BAB 50: MEMULAI

355 63 11
                                    

"Indah ya." ucap Langit terpancang pada senja.

Benteng itu, saat dialog singkat kala pertemuan Langit berplesir di jenggala pinus.

Benteng di tepian ditumbuhi gelagah tinggi. Terbelai angin dan jumlahnya banyak. Seperti di taman liar.

Duduk bersama di benteng bersama seseorang yang asing. Dia manis, bersurai sepunggung, terlibak angin sore menjelang magrib.

Seseorang, tentu bukan pria yang sedang dirundung kecewa dan mungkin saat ini orang itu berderai di kamar.

"Iya," suaranya lembut.

Kedua pipinya merona, gadis itu duduk di sisinya Langit. Berjuntai kaki di benteng, menghadap sunset di perbukitan.

Gunung gagah yang kita lihat saat ini sedang berselimut mega abu keputihan. Dan sisinya didampingi matahari yang tenggelam pelan.

Cahayanya hangat, hangat seperti air mandi yang sengaja dibikin oleh ibu untuk putrinya kala mandi agar tak dingin. Dibikin dari kucuran air sumur lalu dipanaskan dari panci besar dan dimasak di kompor oleh bunga api. Dan hangatnya bisa dikatakan seperti itu tak beda jauh.

"Kamu punya pacar?" pertanyaan tak sopan. Keluar dari mulut Langit.

Resti kikuk membalas semuanya olhe senyum tipis lalu mengalihkan pandangan ke arah sunset. Dia menunjuk.

"Kita nikmati si raja itu. Dia meredup oleh bumi." ujar Resti demikian.

Langit menganguk.

"Selonjorkan!" titah Resti pada Langit.

Langit berselonjor kaki, menarik celananya setengah paha. Menunjukkan luka gores juga memar di lutut.

Resti melapnya penuh hati oleh kapas hingga bersih. Lekas diolesi antiseptik lalu ditutup bantalan kasa yang dirapat plester didua sisi.

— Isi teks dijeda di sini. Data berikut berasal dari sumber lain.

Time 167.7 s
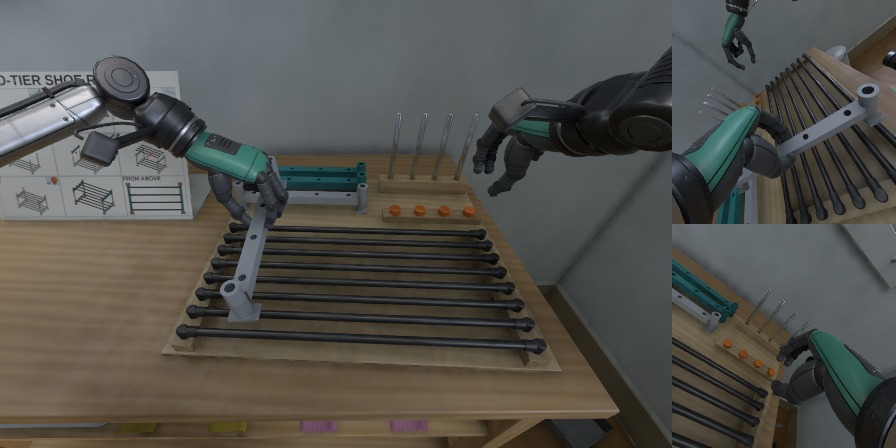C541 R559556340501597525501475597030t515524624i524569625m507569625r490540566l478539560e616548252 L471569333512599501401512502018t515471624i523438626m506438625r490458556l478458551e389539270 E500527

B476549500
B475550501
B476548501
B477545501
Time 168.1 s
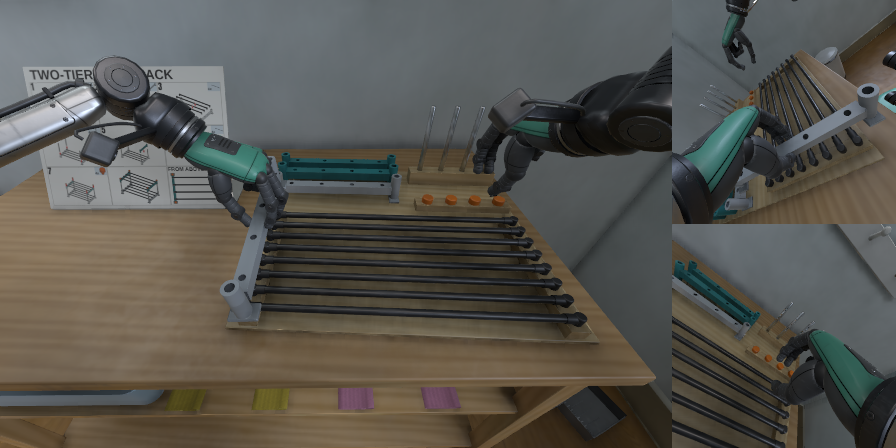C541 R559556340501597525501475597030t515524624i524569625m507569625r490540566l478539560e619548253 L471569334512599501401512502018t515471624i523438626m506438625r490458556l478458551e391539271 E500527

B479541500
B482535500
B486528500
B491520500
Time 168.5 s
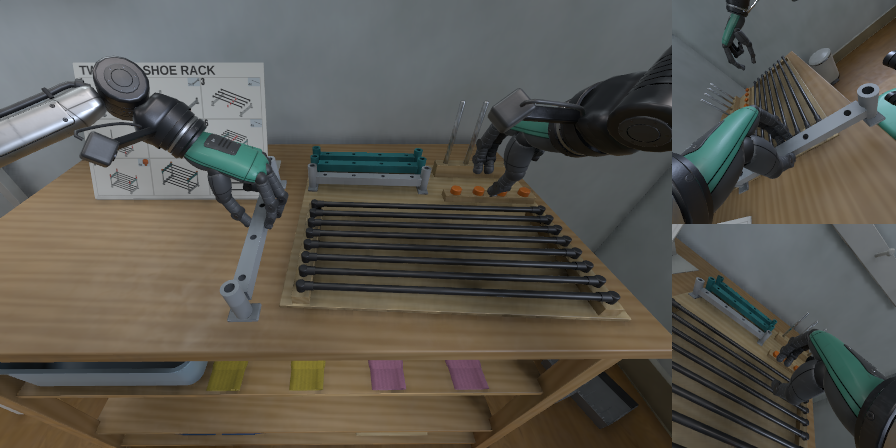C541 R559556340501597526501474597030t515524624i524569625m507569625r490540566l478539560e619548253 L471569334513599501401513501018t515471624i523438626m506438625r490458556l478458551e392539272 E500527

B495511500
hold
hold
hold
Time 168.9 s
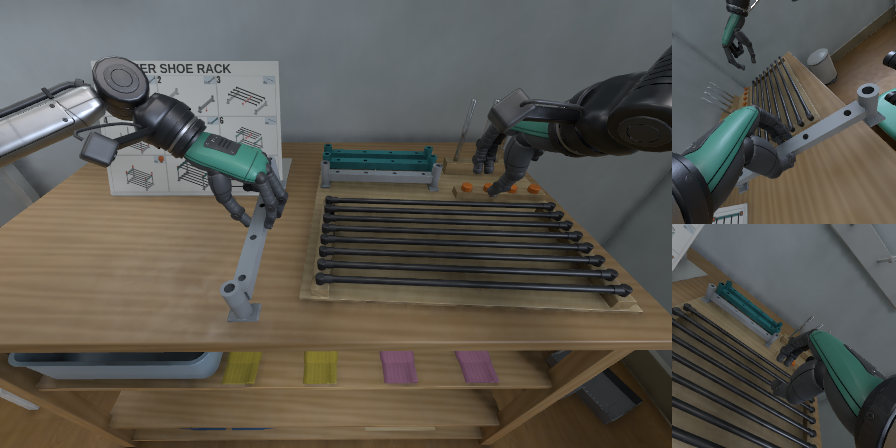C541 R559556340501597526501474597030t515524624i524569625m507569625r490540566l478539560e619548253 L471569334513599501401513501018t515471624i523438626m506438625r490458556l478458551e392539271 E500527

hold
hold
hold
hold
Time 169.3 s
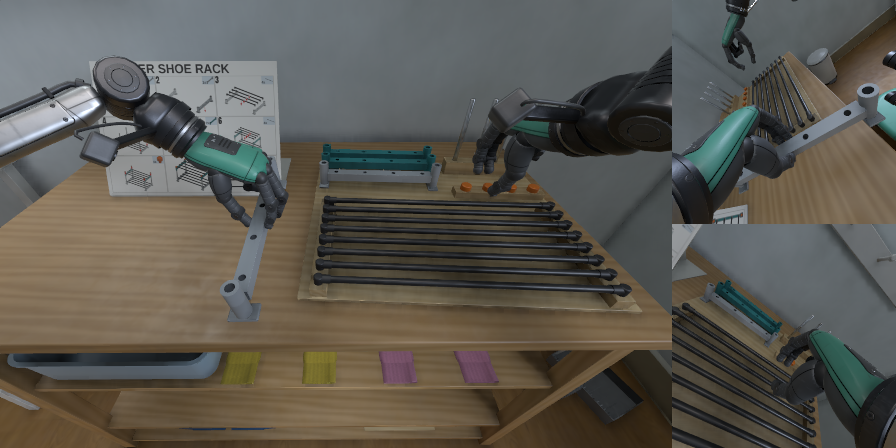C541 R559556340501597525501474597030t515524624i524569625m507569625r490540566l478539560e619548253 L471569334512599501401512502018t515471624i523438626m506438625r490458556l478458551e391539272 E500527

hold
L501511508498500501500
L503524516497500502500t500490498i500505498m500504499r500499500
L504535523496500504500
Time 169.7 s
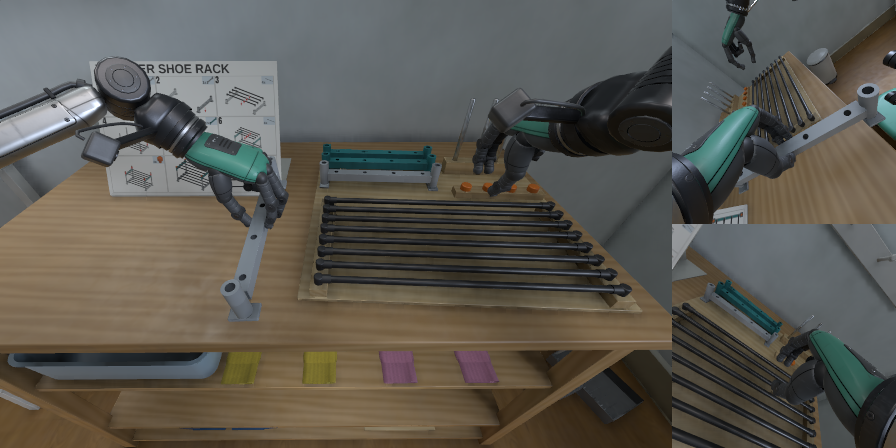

Resti hati-hati mengobati luka itu. Tak pun Langit meringis manja. Langit memandang roman Resti yang mulus. Sesekali angin melibak tepi rambut di pelipis, menjuntai ke dahi, lalu Resti merapikannya oleh tangan.

Langit senyum tak melewatkan detik itu beberapa kali.

Resti merapatkan plester dan luka itu telah tertutup sempurna. Resti senyum lekas memandang Langit.

Keduanya berpandang.

"... ya?" Resti berkata pelan.

"Makasih," Langit pun begitu, pelan.

Ruangan sederhana. Lantainya semen. Tapi bersih tak ada debu yang menempel.

Langit duduk disisi Resti, duduk diatas tikar di ruang tengah.

Tayangan sinetron di TV tabung menampilkan adegan tokoh.

"Tah si itumah sok galak! (Nah, si dia itu suka galak!)" ribut ibu Resti menanggapi tayangan sinetron.

"Jadi baik, sih, tuhkan dimanfaatkan!" ayah Resti ikut mengomen.

Keduanya di depan menikmati tayangan itu seakan ingin lebih puas, sementara Langit dan Resti di belakang. Duduk menyandar ke dinding bilik.

Camilan manis bernama sale, camilan pisang diiris sedang lalu dijemur dan digoreng, setelah itu ditaburi gula atau dicelup adonan terigu cair, digoreng renyah dan rasanya manis.

Dua toples dan isinya itu. Pisang dua tandan. Pisang tanduk warnanya kuning dan ditaruh di piring warna putih.

Resti menikmati sale itu sembari ikut komen soal sinetron dibuat gemas.